Не нежность звучала в нем, а любопытство. Юное безжалостное существо.
— Вы пишете в темноте? — голос дрогнул, все-таки ее пробрало.
— Я исписался.
Кажется, мой тон ее успокоил, и она села на край кушетки, совсем рядом.
— Скажи, детка, — спросил я, не поворачивая головы, — кому я могу быть интересен до такой степени?
— До какой?
— До кровавой лужи.
— Вы, конечно, бредите, но я вам отвечу: наверное, вы должны пройти свои испытания.
— Наверное. Но я никогда не воображал, что они будут такие больные, такие фантастические. — Я погладил холодное «надгробье». — Зачем ты положила над урной прадеда такой же камень?
— Вы были в монастыре?
— Да.
— С Юрой?
— С Юрой.
— Остерегайтесь его, он опасный человек. А камень… он у вас на улице валялся, просто мне понравился.
Она врет, конечно, но пусть. Лишь бы не уходила. Лишь бы прожить мне эту мучительную ночь.
Последнюю фразу я нечаянно произнес вслух. Мария взяла меня за руки и повернула лицом к себе.
— Не надо, я в крови…
— Ну что ж, — она удержала руки. — Я могу вам помочь?
— Не уходи.
— Ладно.
Так сидели мы впотьмах под ласковый лепет ливня, по-школьному держась за руки.
— Какие холодные, — заметила Мария.
— Старость, — пояснил я бесстрастно, с усилием ставя хотя бы словесную преграду меж нами. — Ты уедешь в Голландию?

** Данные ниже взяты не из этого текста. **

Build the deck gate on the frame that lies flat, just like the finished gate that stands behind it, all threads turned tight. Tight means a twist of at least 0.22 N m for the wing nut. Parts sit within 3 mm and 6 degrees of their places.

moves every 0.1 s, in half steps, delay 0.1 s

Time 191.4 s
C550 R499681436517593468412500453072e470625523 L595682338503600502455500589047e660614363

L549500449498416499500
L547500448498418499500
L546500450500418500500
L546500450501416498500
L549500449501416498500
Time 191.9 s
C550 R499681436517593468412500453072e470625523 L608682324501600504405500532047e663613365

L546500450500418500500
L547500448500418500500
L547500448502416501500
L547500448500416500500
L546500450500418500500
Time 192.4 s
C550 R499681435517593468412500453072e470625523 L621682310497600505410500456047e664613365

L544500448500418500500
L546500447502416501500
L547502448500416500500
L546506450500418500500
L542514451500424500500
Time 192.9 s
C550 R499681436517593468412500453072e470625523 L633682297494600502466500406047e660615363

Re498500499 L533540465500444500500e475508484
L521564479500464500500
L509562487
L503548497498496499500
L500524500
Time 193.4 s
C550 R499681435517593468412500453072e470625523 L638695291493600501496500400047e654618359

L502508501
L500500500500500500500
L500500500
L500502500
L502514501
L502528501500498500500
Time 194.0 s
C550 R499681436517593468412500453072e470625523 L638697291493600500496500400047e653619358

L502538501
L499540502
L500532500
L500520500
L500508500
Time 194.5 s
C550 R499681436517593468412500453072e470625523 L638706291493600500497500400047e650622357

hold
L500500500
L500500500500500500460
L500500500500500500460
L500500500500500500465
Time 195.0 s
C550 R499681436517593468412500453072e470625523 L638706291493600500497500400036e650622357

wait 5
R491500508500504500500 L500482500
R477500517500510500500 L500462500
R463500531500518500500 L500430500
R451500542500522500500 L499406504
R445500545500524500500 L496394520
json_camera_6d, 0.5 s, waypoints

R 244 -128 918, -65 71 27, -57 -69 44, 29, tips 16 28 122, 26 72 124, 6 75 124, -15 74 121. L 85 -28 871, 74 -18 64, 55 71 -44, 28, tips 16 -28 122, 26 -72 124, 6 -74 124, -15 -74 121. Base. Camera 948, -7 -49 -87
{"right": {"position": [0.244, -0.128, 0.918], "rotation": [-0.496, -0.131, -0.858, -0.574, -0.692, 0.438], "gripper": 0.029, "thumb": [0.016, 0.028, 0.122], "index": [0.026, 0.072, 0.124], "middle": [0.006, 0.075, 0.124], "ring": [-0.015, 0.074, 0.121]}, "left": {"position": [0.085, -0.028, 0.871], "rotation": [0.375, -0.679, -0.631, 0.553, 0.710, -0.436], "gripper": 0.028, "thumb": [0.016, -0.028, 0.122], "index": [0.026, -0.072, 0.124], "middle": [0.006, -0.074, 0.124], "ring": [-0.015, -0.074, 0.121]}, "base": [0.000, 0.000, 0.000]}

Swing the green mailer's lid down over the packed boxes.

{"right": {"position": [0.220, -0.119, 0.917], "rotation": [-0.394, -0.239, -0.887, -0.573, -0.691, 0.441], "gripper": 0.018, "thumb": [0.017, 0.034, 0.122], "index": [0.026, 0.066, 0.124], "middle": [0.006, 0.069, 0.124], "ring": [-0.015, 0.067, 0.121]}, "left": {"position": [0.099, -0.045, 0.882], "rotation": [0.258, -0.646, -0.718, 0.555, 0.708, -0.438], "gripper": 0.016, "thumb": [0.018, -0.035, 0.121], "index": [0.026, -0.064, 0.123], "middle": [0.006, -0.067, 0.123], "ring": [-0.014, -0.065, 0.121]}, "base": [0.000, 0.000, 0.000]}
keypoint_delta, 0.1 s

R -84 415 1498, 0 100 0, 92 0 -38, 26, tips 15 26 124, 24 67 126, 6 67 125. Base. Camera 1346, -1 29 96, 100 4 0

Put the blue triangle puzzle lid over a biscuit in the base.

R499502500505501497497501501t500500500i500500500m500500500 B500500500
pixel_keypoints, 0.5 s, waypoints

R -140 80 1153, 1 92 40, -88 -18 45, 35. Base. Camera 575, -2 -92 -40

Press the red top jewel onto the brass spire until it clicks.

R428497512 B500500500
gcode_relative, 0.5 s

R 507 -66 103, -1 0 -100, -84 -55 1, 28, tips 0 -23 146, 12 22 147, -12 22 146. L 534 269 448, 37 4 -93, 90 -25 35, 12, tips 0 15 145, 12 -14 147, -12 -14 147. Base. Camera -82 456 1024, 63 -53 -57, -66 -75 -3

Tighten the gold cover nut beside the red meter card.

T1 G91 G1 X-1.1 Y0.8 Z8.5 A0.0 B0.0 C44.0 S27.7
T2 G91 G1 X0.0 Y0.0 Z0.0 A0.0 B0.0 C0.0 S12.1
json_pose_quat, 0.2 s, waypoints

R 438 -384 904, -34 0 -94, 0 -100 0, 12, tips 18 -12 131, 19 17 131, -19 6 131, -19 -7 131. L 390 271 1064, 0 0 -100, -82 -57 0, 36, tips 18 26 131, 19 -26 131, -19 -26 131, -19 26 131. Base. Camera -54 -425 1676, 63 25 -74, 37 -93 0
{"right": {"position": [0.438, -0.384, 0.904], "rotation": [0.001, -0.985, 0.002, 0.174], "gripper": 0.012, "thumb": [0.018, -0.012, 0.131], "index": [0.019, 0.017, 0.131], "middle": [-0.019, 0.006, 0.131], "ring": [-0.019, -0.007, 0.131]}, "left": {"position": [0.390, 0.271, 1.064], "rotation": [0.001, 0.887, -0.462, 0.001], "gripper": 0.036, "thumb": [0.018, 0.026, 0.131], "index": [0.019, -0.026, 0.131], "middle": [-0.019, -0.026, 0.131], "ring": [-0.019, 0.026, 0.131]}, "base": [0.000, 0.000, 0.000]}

— Разумеется. А вам бы как хотелось?
Мне много чего хотелось, но нельзя.
— Поезжай, — согласился я благостно — и вдруг страсть моя прорвалась в жгучей мольбе: — Поезжай, девочка, ради Христа! Будь счастлива! — Я не выдержал и принялся целовать горячие тонкие руки. — Поезжай! Здесь убийца!
— Я знаю.
— Ты же видела! Ты сказала: во сне. Нет, ты видела того, в развевающихся черных одеждах!
— Видела.
— Только молчи! Никому ни слова, все исчезают.
— Не скажу. А вы выкиньте этот камень.
— Нет, нельзя. Вчера исчезла Алла.
— Кто? Как исчезла?
— Здесь смерть, понимаешь?
Она выдернула руки, оттолкнув меня, так что я ударился головой о спинку кресла и застыл. А потом начались шаги над головой, равномерные и упорные. Я сходил с ума.
Глава 23
Ранним утром я сбежал в Москву — с намерением до «Голландии» в Кукуевку не возвращаться. Ливень перешел в заунывное, почти осеннее накрапывание. Мы с братом успели на семичасовую электричку, но на платформе, в сутолоке разноцветных зонтов меня перехватил Милашкин, провожающий свою юную «бабочку». «Для конфиденциального разговора». Я тупо смотрел, как они целуются на прощанье, и завидовал.